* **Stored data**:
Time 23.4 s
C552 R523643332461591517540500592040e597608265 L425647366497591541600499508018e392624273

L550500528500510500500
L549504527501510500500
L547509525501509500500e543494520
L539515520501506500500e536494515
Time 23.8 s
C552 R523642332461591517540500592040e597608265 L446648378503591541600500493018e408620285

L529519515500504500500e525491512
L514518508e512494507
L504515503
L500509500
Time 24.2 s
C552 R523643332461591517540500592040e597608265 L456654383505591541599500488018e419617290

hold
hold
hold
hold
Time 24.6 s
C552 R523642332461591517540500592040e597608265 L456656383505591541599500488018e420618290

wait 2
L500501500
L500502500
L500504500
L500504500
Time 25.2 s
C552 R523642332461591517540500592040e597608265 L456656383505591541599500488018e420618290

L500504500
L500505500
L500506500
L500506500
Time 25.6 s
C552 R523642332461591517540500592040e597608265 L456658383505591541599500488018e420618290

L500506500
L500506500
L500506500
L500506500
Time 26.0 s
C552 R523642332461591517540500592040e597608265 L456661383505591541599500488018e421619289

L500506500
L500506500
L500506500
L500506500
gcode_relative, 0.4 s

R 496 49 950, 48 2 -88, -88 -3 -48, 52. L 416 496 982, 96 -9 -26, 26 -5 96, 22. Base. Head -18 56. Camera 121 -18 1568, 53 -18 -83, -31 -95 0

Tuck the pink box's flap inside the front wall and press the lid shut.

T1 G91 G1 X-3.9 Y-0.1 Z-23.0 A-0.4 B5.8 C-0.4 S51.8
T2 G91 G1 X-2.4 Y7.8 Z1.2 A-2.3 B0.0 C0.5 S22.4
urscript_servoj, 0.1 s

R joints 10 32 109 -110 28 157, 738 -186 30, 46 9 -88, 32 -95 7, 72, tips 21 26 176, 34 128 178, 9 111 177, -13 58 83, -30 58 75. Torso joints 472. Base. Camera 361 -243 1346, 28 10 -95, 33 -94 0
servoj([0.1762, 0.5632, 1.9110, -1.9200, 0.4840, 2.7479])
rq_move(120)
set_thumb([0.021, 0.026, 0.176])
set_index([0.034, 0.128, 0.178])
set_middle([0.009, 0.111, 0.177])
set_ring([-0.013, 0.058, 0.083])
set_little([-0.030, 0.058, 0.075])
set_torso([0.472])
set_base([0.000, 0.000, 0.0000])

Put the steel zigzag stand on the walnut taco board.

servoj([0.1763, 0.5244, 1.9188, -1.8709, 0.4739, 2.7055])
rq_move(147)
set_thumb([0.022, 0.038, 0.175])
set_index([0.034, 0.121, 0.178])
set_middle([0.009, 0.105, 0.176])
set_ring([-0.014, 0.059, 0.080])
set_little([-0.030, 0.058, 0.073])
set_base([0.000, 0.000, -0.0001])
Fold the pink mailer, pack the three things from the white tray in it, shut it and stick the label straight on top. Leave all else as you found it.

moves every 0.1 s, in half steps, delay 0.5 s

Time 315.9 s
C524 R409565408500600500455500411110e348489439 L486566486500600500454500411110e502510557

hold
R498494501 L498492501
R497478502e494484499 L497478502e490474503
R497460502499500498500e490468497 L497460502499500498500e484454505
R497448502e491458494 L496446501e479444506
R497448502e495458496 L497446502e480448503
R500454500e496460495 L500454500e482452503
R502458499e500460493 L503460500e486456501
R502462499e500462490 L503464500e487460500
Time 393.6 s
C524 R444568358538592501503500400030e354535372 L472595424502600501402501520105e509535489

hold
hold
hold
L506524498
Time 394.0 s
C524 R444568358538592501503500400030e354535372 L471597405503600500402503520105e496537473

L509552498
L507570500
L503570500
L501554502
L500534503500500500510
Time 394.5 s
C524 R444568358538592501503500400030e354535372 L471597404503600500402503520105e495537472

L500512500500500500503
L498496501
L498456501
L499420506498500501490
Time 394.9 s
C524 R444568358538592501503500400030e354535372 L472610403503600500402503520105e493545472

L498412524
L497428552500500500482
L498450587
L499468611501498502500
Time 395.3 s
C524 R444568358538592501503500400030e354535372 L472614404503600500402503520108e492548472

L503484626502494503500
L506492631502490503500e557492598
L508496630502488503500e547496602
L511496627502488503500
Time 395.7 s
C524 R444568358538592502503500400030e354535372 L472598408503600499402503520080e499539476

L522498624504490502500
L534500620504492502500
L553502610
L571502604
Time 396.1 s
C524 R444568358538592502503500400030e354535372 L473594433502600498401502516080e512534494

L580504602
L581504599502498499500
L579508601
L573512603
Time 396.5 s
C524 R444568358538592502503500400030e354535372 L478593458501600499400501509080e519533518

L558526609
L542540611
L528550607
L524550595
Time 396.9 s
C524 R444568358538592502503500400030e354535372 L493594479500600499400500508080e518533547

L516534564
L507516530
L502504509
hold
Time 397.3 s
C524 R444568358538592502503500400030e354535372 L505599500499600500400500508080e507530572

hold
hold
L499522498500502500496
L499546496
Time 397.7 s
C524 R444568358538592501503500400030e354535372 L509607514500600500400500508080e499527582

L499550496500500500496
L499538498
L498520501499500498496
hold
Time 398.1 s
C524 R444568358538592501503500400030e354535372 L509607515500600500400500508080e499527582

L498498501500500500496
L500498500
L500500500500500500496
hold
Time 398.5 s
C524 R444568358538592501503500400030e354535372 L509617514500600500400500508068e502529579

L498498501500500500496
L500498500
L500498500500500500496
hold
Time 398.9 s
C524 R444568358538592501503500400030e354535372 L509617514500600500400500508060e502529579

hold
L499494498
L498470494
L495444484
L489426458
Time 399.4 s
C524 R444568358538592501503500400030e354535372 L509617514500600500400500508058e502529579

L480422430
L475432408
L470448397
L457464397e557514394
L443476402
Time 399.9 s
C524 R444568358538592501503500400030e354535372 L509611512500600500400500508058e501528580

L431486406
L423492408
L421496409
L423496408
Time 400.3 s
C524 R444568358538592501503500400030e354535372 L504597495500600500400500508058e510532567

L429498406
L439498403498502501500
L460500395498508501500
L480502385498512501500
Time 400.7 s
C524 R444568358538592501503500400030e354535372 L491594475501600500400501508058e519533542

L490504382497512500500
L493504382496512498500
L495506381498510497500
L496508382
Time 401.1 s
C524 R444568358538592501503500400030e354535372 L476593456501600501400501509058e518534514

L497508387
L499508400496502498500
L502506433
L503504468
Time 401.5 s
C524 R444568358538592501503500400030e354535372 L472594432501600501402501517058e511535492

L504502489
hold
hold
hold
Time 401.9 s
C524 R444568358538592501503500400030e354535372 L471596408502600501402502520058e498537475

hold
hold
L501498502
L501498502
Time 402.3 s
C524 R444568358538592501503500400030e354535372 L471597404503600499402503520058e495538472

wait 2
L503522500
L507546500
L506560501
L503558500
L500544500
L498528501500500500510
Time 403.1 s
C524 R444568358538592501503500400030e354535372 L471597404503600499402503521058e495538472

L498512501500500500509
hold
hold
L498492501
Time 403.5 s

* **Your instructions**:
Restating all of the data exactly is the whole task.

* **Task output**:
Time 23.4 s
C552 R523643332461591517540500592040e597608265 L425647366497591541600499508018e392624273

L550500528500510500500
L549504527501510500500
L547509525501509500500e543494520
L539515520501506500500e536494515
Time 23.8 s
C552 R523642332461591517540500592040e597608265 L446648378503591541600500493018e408620285

L529519515500504500500e525491512
L514518508e512494507
L504515503
L500509500
Time 24.2 s
C552 R523643332461591517540500592040e597608265 L456654383505591541599500488018e419617290

hold
hold
hold
hold
Time 24.6 s
C552 R523642332461591517540500592040e597608265 L456656383505591541599500488018e420618290

wait 2
L500501500
L500502500
L500504500
L500504500
Time 25.2 s
C552 R523642332461591517540500592040e597608265 L456656383505591541599500488018e420618290

L500504500
L500505500
L500506500
L500506500
Time 25.6 s
C552 R523642332461591517540500592040e597608265 L456658383505591541599500488018e420618290

L500506500
L500506500
L500506500
L500506500
Time 26.0 s
C552 R523642332461591517540500592040e597608265 L456661383505591541599500488018e421619289

L500506500
L500506500
L500506500
L500506500
gcode_relative, 0.4 s

R 496 49 950, 48 2 -88, -88 -3 -48, 52. L 416 496 982, 96 -9 -26, 26 -5 96, 22. Base. Head -18 56. Camera 121 -18 1568, 53 -18 -83, -31 -95 0

Tuck the pink box's flap inside the front wall and press the lid shut.

T1 G91 G1 X-3.9 Y-0.1 Z-23.0 A-0.4 B5.8 C-0.4 S51.8
T2 G91 G1 X-2.4 Y7.8 Z1.2 A-2.3 B0.0 C0.5 S22.4
urscript_servoj, 0.1 s

R joints 10 32 109 -110 28 157, 738 -186 30, 46 9 -88, 32 -95 7, 72, tips 21 26 176, 34 128 178, 9 111 177, -13 58 83, -30 58 75. Torso joints 472. Base. Camera 361 -243 1346, 28 10 -95, 33 -94 0
servoj([0.1762, 0.5632, 1.9110, -1.9200, 0.4840, 2.7479])
rq_move(120)
set_thumb([0.021, 0.026, 0.176])
set_index([0.034, 0.128, 0.178])
set_middle([0.009, 0.111, 0.177])
set_ring([-0.013, 0.058, 0.083])
set_little([-0.030, 0.058, 0.075])
set_torso([0.472])
set_base([0.000, 0.000, 0.0000])

Put the steel zigzag stand on the walnut taco board.

servoj([0.1763, 0.5244, 1.9188, -1.8709, 0.4739, 2.7055])
rq_move(147)
set_thumb([0.022, 0.038, 0.175])
set_index([0.034, 0.121, 0.178])
set_middle([0.009, 0.105, 0.176])
set_ring([-0.014, 0.059, 0.080])
set_little([-0.030, 0.058, 0.073])
set_base([0.000, 0.000, -0.0001])
Fold the pink mailer, pack the three things from the white tray in it, shut it and stick the label straight on top. Leave all else as you found it.

moves every 0.1 s, in half steps, delay 0.5 s

Time 315.9 s
C524 R409565408500600500455500411110e348489439 L486566486500600500454500411110e502510557

hold
R498494501 L498492501
R497478502e494484499 L497478502e490474503
R497460502499500498500e490468497 L497460502499500498500e484454505
R497448502e491458494 L496446501e479444506
R497448502e495458496 L497446502e480448503
R500454500e496460495 L500454500e482452503
R502458499e500460493 L503460500e486456501
R502462499e500462490 L503464500e487460500
Time 393.6 s
C524 R444568358538592501503500400030e354535372 L472595424502600501402501520105e509535489

hold
hold
hold
L506524498
Time 394.0 s
C524 R444568358538592501503500400030e354535372 L471597405503600500402503520105e496537473

L509552498
L507570500
L503570500
L501554502
L500534503500500500510
Time 394.5 s
C524 R444568358538592501503500400030e354535372 L471597404503600500402503520105e495537472

L500512500500500500503
L498496501
L498456501
L499420506498500501490
Time 394.9 s
C524 R444568358538592501503500400030e354535372 L472610403503600500402503520105e493545472

L498412524
L497428552500500500482
L498450587
L499468611501498502500
Time 395.3 s
C524 R444568358538592501503500400030e354535372 L472614404503600500402503520108e492548472

L503484626502494503500
L506492631502490503500e557492598
L508496630502488503500e547496602
L511496627502488503500
Time 395.7 s
C524 R444568358538592502503500400030e354535372 L472598408503600499402503520080e499539476

L522498624504490502500
L534500620504492502500
L553502610
L571502604
Time 396.1 s
C524 R444568358538592502503500400030e354535372 L473594433502600498401502516080e512534494

L580504602
L581504599502498499500
L579508601
L573512603
Time 396.5 s
C524 R444568358538592502503500400030e354535372 L478593458501600499400501509080e519533518

L558526609
L542540611
L528550607
L524550595
Time 396.9 s
C524 R444568358538592502503500400030e354535372 L493594479500600499400500508080e518533547

L516534564
L507516530
L502504509
hold
Time 397.3 s
C524 R444568358538592502503500400030e354535372 L505599500499600500400500508080e507530572

hold
hold
L499522498500502500496
L499546496
Time 397.7 s
C524 R444568358538592501503500400030e354535372 L509607514500600500400500508080e499527582

L499550496500500500496
L499538498
L498520501499500498496
hold
Time 398.1 s
C524 R444568358538592501503500400030e354535372 L509607515500600500400500508080e499527582

L498498501500500500496
L500498500
L500500500500500500496
hold
Time 398.5 s
C524 R444568358538592501503500400030e354535372 L509617514500600500400500508068e502529579

L498498501500500500496
L500498500
L500498500500500500496
hold
Time 398.9 s
C524 R444568358538592501503500400030e354535372 L509617514500600500400500508060e502529579

hold
L499494498
L498470494
L495444484
L489426458
Time 399.4 s
C524 R444568358538592501503500400030e354535372 L509617514500600500400500508058e502529579

L480422430
L475432408
L470448397
L457464397e557514394
L443476402
Time 399.9 s
C524 R444568358538592501503500400030e354535372 L509611512500600500400500508058e501528580

L431486406
L423492408
L421496409
L423496408
Time 400.3 s
C524 R444568358538592501503500400030e354535372 L504597495500600500400500508058e510532567

L429498406
L439498403498502501500
L460500395498508501500
L480502385498512501500
Time 400.7 s
C524 R444568358538592501503500400030e354535372 L491594475501600500400501508058e519533542

L490504382497512500500
L493504382496512498500
L495506381498510497500
L496508382
Time 401.1 s
C524 R444568358538592501503500400030e354535372 L476593456501600501400501509058e518534514

L497508387
L499508400496502498500
L502506433
L503504468
Time 401.5 s
C524 R444568358538592501503500400030e354535372 L472594432501600501402501517058e511535492

L504502489
hold
hold
hold
Time 401.9 s
C524 R444568358538592501503500400030e354535372 L471596408502600501402502520058e498537475

hold
hold
L501498502
L501498502
Time 402.3 s
C524 R444568358538592501503500400030e354535372 L471597404503600499402503520058e495538472

wait 2
L503522500
L507546500
L506560501
L503558500
L500544500
L498528501500500500510
Time 403.1 s
C524 R444568358538592501503500400030e354535372 L471597404503600499402503521058e495538472

L498512501500500500509
hold
hold
L498492501
Time 403.5 s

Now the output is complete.